Além das agressões empregadas como forma de castigo, segundo o juiz, o conjunto de provas produzido no processo demonstra que os acusados também “não forneciam os cuidados necessários aos internos”.
O juiz observa ter sido comprovado o crime de cárcere privado, pois os acusados privaram diversas pessoas da liberdade “muitas delas conduzidas sem seu consentimento e, por vezes, mediante violência, ameaça ou sedação até a clínica” e ali “eram mantidas trancadas em seus quartos por longos períodos, sem qualquer justificativa razoável e, em alguns casos, impedidas de deixarem o local, mesmo quando manifestado este desejo pelos próprios internos ou seus responsáveis legais”.
Cledson Nunes juiz também considerou a quantidade de infrações cometidas pelo casal para reconhecer a “continuidade delitiva” – quando vários crimes são cometidos sob as mesmas condições de tempo, forma e lugar e a inexistência de prova de desígnios autônomos, isto quando há intenção de cometer mais do que um crime.
O magistrado fixou para o homem a pena de 8 anos, 9 meses e 21 dias de reclusão, além de 10 dias-multa, cada um no valor de 1/30 do salário mínimo pelos crimes de maus-tratos e cárcere privado.
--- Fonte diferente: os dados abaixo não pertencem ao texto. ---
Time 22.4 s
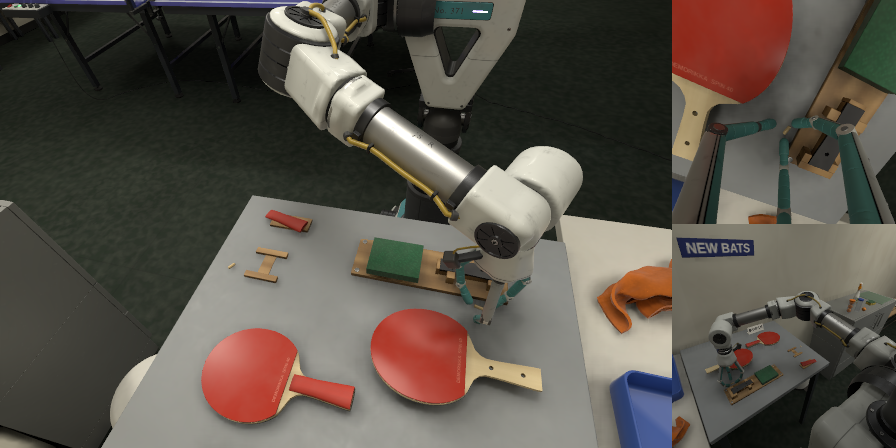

Para a mulher, o juiz estipulou a pena de 7 anos, 11 meses e 10 dias de reclusão, além de 10 dias-multa, também 1/30 (um trigésimo) do salário mínimo.
Conforme a sentença, ao fixar a pena mais severa para o homem, o juiz considerou seu papel de liderança na clínica, como responsável por planejar e coordenar as ações dentro da casa de internação, dar ordens e instruir os demais sobre o que fazer, demonstrando maior grau de responsabilidade e envolvimento nos crimes comprovados no processo.
O homem não poderá recorrer em liberdade, pois teve a prisão preventiva mantida pelo juiz.
A mulher poderá recorrer contra a sentença em liberdade. Após o julgamento dos eventuais recursos, ela começa a cumprir a pena de prisão em regime semiaberto.
Furto de energia elétrica
Além dos crimes de maus-tratos e cárcere privado, o casal de proprietários da clínica também foram condenados por furto de energia elétrica.
Segundo a sentença, um laudo pericial juntado ao inquérito policial constatou um desvio de energia antes do medidor que alimentava diversos imóveis dentro das dependências da clínica, incluindo os dois motores de piscinas, sem registrar o consumo real de energia para a concessionária.
Para este crime, a pena imposta ao dono da clínica é de 1 ano e 20 dias de detenção, em regime aberto. Para a empresária, a pena é de 11 meses e 1 dia de detenção, também em regime aberto.
Cabe recurso ao Tribunal de Justiça.